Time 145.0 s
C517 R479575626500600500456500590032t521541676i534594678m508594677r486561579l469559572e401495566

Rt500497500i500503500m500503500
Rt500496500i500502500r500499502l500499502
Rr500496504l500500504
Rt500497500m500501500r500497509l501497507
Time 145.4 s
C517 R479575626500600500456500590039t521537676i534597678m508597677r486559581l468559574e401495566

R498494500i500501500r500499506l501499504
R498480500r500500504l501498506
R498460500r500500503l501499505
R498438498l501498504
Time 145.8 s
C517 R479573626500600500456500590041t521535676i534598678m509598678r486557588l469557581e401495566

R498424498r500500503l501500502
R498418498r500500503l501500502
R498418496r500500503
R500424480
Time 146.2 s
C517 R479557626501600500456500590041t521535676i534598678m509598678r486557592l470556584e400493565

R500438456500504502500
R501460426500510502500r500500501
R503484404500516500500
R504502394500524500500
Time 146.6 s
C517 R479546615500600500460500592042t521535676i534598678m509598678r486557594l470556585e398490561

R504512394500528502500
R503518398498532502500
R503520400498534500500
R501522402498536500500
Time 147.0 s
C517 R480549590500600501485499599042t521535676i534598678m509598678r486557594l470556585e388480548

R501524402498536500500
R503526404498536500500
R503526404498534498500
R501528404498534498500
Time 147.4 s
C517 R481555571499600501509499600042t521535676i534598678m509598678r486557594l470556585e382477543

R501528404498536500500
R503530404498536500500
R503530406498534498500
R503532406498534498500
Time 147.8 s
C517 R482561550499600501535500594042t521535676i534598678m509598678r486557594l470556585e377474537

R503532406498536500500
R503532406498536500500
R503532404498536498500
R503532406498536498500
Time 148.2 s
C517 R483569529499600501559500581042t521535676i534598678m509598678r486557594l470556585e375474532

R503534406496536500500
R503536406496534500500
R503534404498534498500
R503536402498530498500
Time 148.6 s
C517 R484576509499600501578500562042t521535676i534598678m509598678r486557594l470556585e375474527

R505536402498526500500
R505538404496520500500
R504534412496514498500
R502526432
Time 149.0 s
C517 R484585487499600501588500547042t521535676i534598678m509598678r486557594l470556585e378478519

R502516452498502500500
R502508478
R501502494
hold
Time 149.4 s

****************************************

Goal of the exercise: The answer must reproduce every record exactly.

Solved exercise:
Time 145.0 s
C517 R479575626500600500456500590032t521541676i534594678m508594677r486561579l469559572e401495566

Rt500497500i500503500m500503500
Rt500496500i500502500r500499502l500499502
Rr500496504l500500504
Rt500497500m500501500r500497509l501497507
Time 145.4 s
C517 R479575626500600500456500590039t521537676i534597678m508597677r486559581l468559574e401495566

R498494500i500501500r500499506l501499504
R498480500r500500504l501498506
R498460500r500500503l501499505
R498438498l501498504
Time 145.8 s
C517 R479573626500600500456500590041t521535676i534598678m509598678r486557588l469557581e401495566

R498424498r500500503l501500502
R498418498r500500503l501500502
R498418496r500500503
R500424480
Time 146.2 s
C517 R479557626501600500456500590041t521535676i534598678m509598678r486557592l470556584e400493565

R500438456500504502500
R501460426500510502500r500500501
R503484404500516500500
R504502394500524500500
Time 146.6 s
C517 R479546615500600500460500592042t521535676i534598678m509598678r486557594l470556585e398490561

R504512394500528502500
R503518398498532502500
R503520400498534500500
R501522402498536500500
Time 147.0 s
C517 R480549590500600501485499599042t521535676i534598678m509598678r486557594l470556585e388480548

R501524402498536500500
R503526404498536500500
R503526404498534498500
R501528404498534498500
Time 147.4 s
C517 R481555571499600501509499600042t521535676i534598678m509598678r486557594l470556585e382477543

R501528404498536500500
R503530404498536500500
R503530406498534498500
R503532406498534498500
Time 147.8 s
C517 R482561550499600501535500594042t521535676i534598678m509598678r486557594l470556585e377474537

R503532406498536500500
R503532406498536500500
R503532404498536498500
R503532406498536498500
Time 148.2 s
C517 R483569529499600501559500581042t521535676i534598678m509598678r486557594l470556585e375474532

R503534406496536500500
R503536406496534500500
R503534404498534498500
R503536402498530498500
Time 148.6 s
C517 R484576509499600501578500562042t521535676i534598678m509598678r486557594l470556585e375474527

R505536402498526500500
R505538404496520500500
R504534412496514498500
R502526432
Time 149.0 s
C517 R484585487499600501588500547042t521535676i534598678m509598678r486557594l470556585e378478519

R502516452498502500500
R502508478
R501502494
hold
Time 149.4 s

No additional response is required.